The fine‑tuning pipeline used the Hugging Face Trainer with the following
hyper‑parameters (typical for XLSR‑53 fine‑tuning):
- Learning rate: 3e‑5 (linear warm‑up over 10 % of steps)
- Batch size: 8 samples per GPU (FP16 mixed precision)
- Training epochs: 3‑4 (early stopping based on validation WER)
- Loss: CTC with a character‑level vocabulary covering Khmer Unicode block
Compute requirements: a single NVIDIA V100 (16 GB) or comparable GPU can complete the
fine‑tuning in roughly 4‑6 hours. The model retains the ability to be further fine‑tuned on
domain‑specific Khmer data (e.g., medical or legal speech) using the same Wav2Vec2ForCTC
class.
Licensing Information
The model card lists the Apache‑2.0 license for the underlying data and the pre‑trained XLSR weights, while the specific model checkpoint is marked as unknown. In practice, “unknown” means the repository does not explicitly declare a separate license for the fine‑tuned weights, so the safest assumption is to treat the model under the same Apache‑2.0 terms as the base model and the datasets.
- Commercial use – Apache‑2.0 permits commercial exploitation, provided the user supplies proper attribution and includes a copy of the license.

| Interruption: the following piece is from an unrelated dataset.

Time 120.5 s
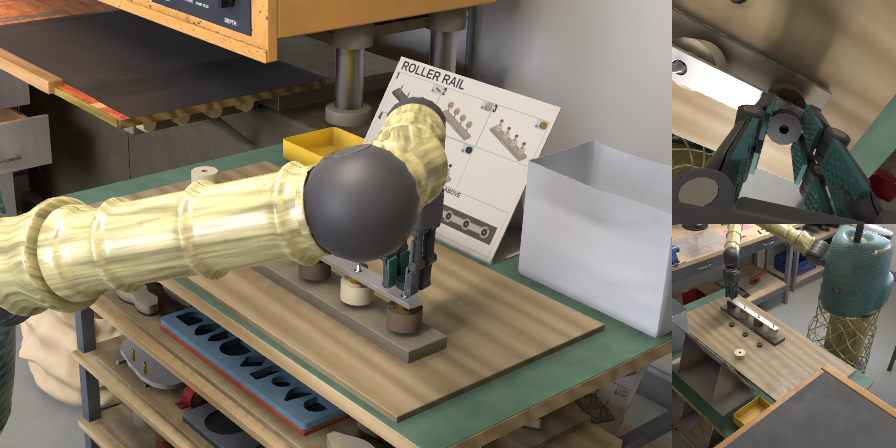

- Restrictions – No trademark or patent claims are granted; you must not claim endorsement by the original authors (Gagan Bhatia, Facebook). If you redistribute the model, you must retain the license file and any NOTICE statements.
- Attribution – Cite the model card and the original datasets (OpenSLR, Common Voice) in any publication or product documentation.
If you plan to embed the model in a proprietary system, double‑check the “unknown” flag with the author or the Hugging Face community to obtain a definitive license statement.